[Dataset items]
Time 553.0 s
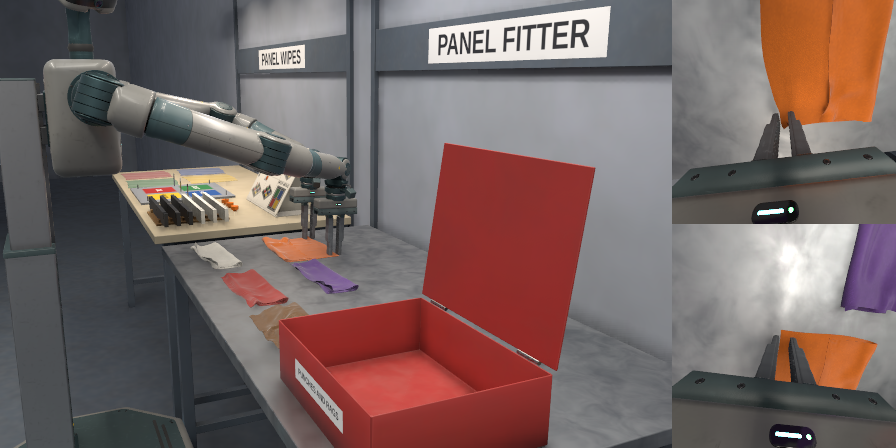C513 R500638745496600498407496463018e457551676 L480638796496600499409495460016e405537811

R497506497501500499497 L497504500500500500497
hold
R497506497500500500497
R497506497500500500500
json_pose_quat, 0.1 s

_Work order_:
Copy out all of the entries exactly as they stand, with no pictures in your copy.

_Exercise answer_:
Time 553.0 s
C513 R500638745496600498407496463018e457551676 L480638796496600499409495460016e405537811

R497506497501500499497 L497504500500500500497
hold
R497506497500500500497
R497506497500500500500
json_pose_quat, 0.1 s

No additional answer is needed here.